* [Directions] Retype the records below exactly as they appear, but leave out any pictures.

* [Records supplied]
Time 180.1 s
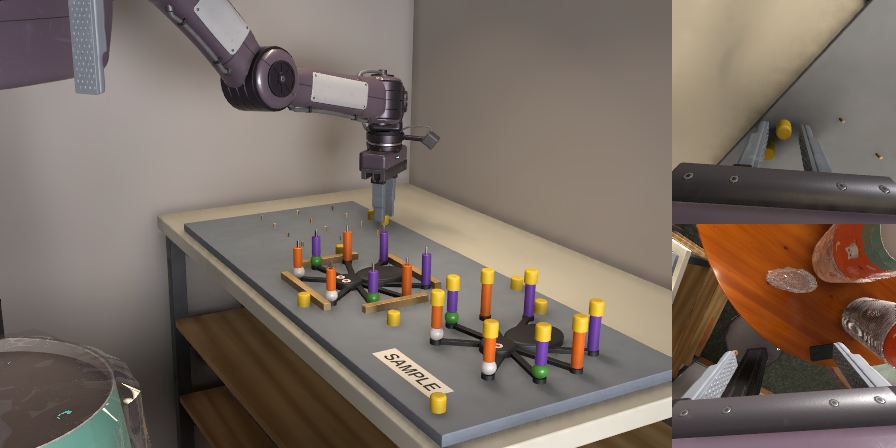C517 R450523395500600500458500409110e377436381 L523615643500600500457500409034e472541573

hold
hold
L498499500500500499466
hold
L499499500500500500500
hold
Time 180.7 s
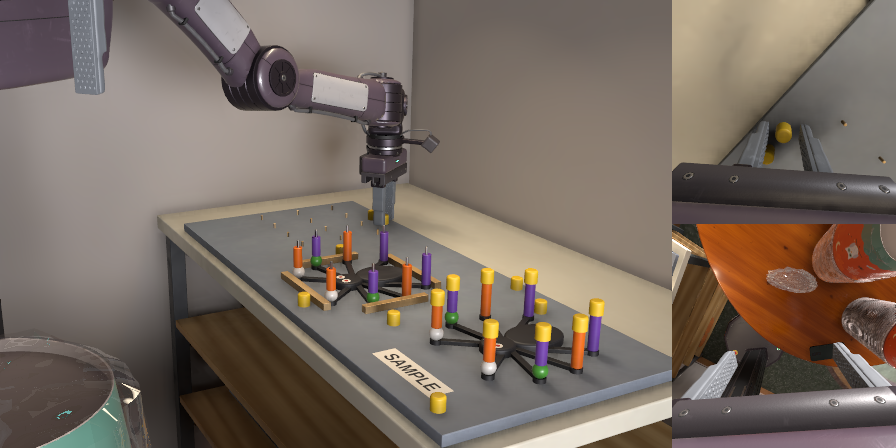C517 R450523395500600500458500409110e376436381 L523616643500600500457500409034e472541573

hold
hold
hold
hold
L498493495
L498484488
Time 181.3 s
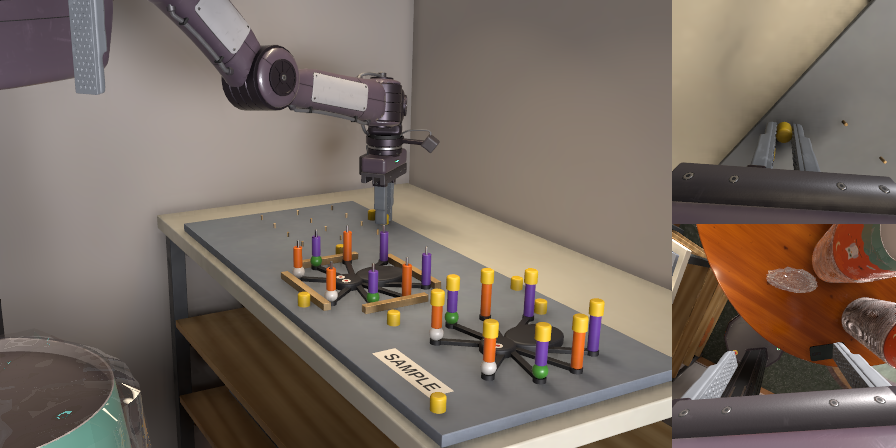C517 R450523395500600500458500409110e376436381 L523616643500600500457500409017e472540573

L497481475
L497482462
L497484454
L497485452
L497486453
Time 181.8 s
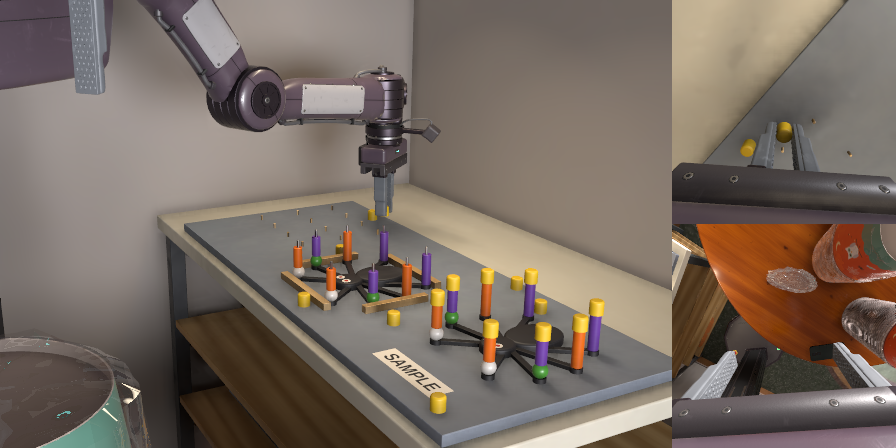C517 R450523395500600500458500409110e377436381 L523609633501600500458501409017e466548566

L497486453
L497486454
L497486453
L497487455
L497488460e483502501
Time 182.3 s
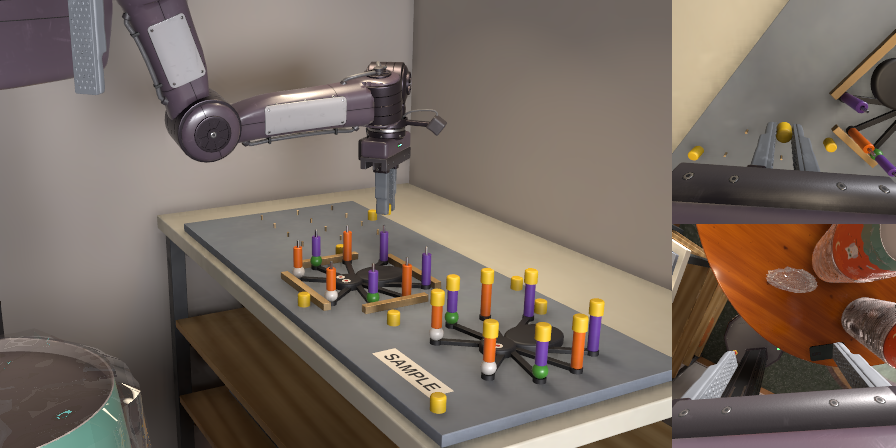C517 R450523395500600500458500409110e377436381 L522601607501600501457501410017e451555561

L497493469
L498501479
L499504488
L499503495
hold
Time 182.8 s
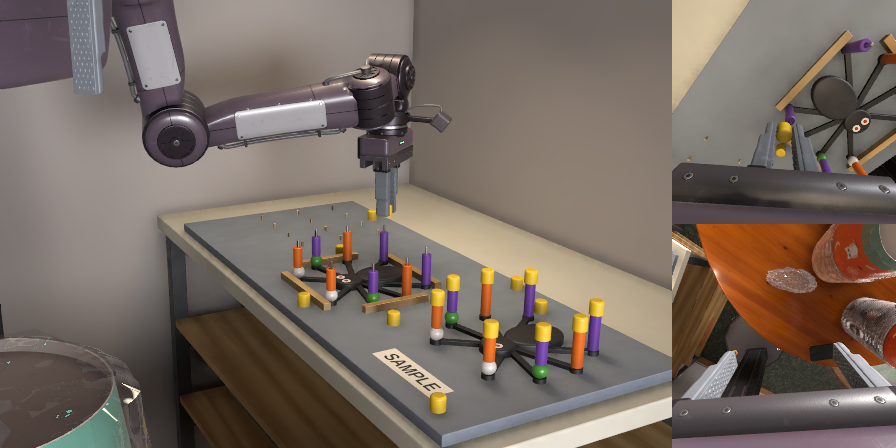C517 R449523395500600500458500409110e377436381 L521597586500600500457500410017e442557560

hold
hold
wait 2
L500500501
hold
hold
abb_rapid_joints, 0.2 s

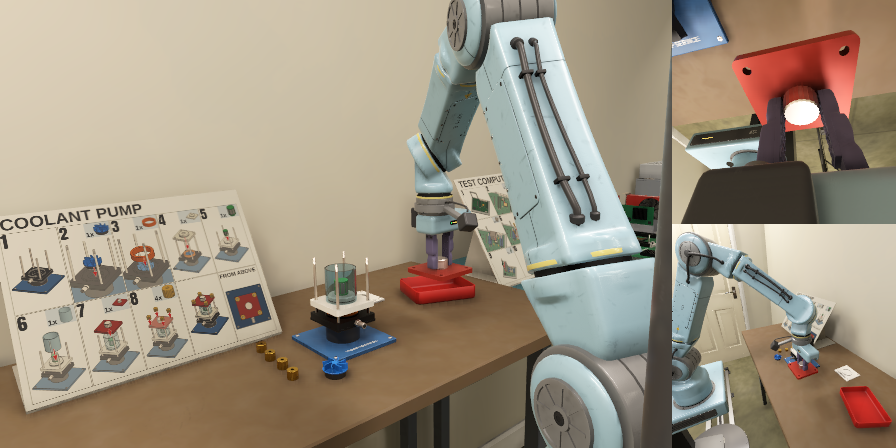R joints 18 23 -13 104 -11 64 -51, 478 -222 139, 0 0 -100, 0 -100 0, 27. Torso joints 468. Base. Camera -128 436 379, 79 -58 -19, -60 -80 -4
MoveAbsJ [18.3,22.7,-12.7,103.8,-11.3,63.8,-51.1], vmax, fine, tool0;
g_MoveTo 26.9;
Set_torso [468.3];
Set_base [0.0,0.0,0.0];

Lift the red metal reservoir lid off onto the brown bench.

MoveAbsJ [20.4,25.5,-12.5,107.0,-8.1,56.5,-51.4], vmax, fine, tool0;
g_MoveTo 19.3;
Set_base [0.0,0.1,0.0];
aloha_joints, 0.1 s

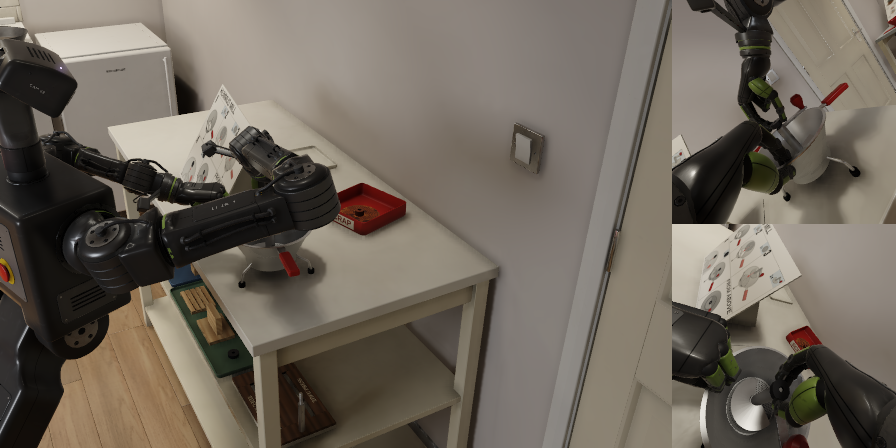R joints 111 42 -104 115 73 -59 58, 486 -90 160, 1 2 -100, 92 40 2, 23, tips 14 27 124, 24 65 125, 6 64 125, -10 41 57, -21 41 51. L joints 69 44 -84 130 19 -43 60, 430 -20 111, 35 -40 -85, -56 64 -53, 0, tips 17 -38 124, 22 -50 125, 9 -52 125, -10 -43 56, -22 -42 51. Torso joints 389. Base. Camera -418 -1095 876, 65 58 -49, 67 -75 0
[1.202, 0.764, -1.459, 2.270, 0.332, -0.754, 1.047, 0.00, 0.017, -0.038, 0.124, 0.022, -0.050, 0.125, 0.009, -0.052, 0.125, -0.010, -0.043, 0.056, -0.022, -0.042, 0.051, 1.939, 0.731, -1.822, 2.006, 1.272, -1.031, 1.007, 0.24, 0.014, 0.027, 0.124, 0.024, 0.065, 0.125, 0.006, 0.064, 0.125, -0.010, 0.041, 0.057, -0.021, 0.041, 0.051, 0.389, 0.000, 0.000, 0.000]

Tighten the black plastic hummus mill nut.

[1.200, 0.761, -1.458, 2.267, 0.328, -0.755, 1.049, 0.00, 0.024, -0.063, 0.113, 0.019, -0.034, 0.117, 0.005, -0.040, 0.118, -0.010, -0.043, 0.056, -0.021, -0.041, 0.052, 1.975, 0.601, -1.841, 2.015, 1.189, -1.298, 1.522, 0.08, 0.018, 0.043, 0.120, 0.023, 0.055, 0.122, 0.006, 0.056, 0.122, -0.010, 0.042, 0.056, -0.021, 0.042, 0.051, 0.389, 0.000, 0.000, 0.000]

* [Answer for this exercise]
Time 180.1 s
C517 R450523395500600500458500409110e377436381 L523615643500600500457500409034e472541573

hold
hold
L498499500500500499466
hold
L499499500500500500500
hold
Time 180.7 s
C517 R450523395500600500458500409110e376436381 L523616643500600500457500409034e472541573

hold
hold
hold
hold
L498493495
L498484488
Time 181.3 s
C517 R450523395500600500458500409110e376436381 L523616643500600500457500409017e472540573

L497481475
L497482462
L497484454
L497485452
L497486453
Time 181.8 s
C517 R450523395500600500458500409110e377436381 L523609633501600500458501409017e466548566

L497486453
L497486454
L497486453
L497487455
L497488460e483502501
Time 182.3 s
C517 R450523395500600500458500409110e377436381 L522601607501600501457501410017e451555561

L497493469
L498501479
L499504488
L499503495
hold
Time 182.8 s
C517 R449523395500600500458500409110e377436381 L521597586500600500457500410017e442557560

hold
hold
wait 2
L500500501
hold
hold
abb_rapid_joints, 0.2 s

R joints 18 23 -13 104 -11 64 -51, 478 -222 139, 0 0 -100, 0 -100 0, 27. Torso joints 468. Base. Camera -128 436 379, 79 -58 -19, -60 -80 -4
MoveAbsJ [18.3,22.7,-12.7,103.8,-11.3,63.8,-51.1], vmax, fine, tool0;
g_MoveTo 26.9;
Set_torso [468.3];
Set_base [0.0,0.0,0.0];

Lift the red metal reservoir lid off onto the brown bench.

MoveAbsJ [20.4,25.5,-12.5,107.0,-8.1,56.5,-51.4], vmax, fine, tool0;
g_MoveTo 19.3;
Set_base [0.0,0.1,0.0];
aloha_joints, 0.1 s

R joints 111 42 -104 115 73 -59 58, 486 -90 160, 1 2 -100, 92 40 2, 23, tips 14 27 124, 24 65 125, 6 64 125, -10 41 57, -21 41 51. L joints 69 44 -84 130 19 -43 60, 430 -20 111, 35 -40 -85, -56 64 -53, 0, tips 17 -38 124, 22 -50 125, 9 -52 125, -10 -43 56, -22 -42 51. Torso joints 389. Base. Camera -418 -1095 876, 65 58 -49, 67 -75 0
[1.202, 0.764, -1.459, 2.270, 0.332, -0.754, 1.047, 0.00, 0.017, -0.038, 0.124, 0.022, -0.050, 0.125, 0.009, -0.052, 0.125, -0.010, -0.043, 0.056, -0.022, -0.042, 0.051, 1.939, 0.731, -1.822, 2.006, 1.272, -1.031, 1.007, 0.24, 0.014, 0.027, 0.124, 0.024, 0.065, 0.125, 0.006, 0.064, 0.125, -0.010, 0.041, 0.057, -0.021, 0.041, 0.051, 0.389, 0.000, 0.000, 0.000]

Tighten the black plastic hummus mill nut.

[1.200, 0.761, -1.458, 2.267, 0.328, -0.755, 1.049, 0.00, 0.024, -0.063, 0.113, 0.019, -0.034, 0.117, 0.005, -0.040, 0.118, -0.010, -0.043, 0.056, -0.021, -0.041, 0.052, 1.975, 0.601, -1.841, 2.015, 1.189, -1.298, 1.522, 0.08, 0.018, 0.043, 0.120, 0.023, 0.055, 0.122, 0.006, 0.056, 0.122, -0.010, 0.042, 0.056, -0.021, 0.042, 0.051, 0.389, 0.000, 0.000, 0.000]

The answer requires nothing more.